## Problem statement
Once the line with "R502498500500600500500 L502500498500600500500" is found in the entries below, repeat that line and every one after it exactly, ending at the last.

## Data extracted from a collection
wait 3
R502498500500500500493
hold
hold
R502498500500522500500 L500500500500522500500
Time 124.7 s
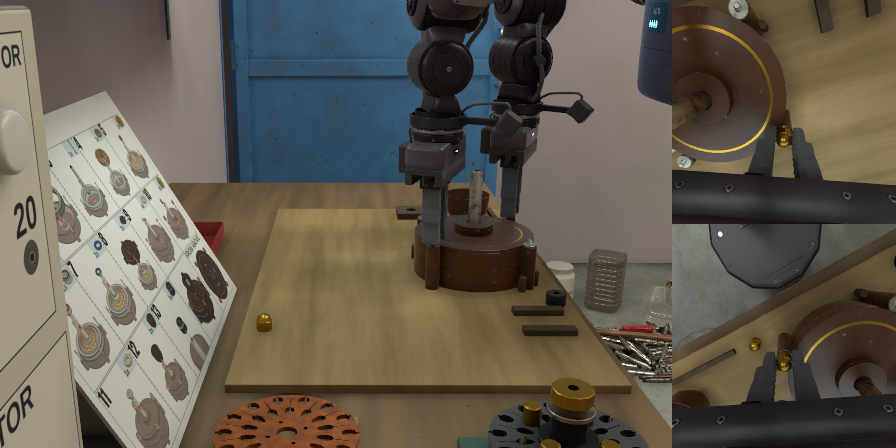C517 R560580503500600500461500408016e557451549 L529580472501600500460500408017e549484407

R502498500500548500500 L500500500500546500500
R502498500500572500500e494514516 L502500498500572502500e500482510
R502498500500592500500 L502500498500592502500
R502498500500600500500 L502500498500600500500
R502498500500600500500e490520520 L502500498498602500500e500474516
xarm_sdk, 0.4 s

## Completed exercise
R502498500500600500500 L502500498500600500500
R502498500500600500500e490520520 L502500498498602500500e500474516
xarm_sdk, 0.4 s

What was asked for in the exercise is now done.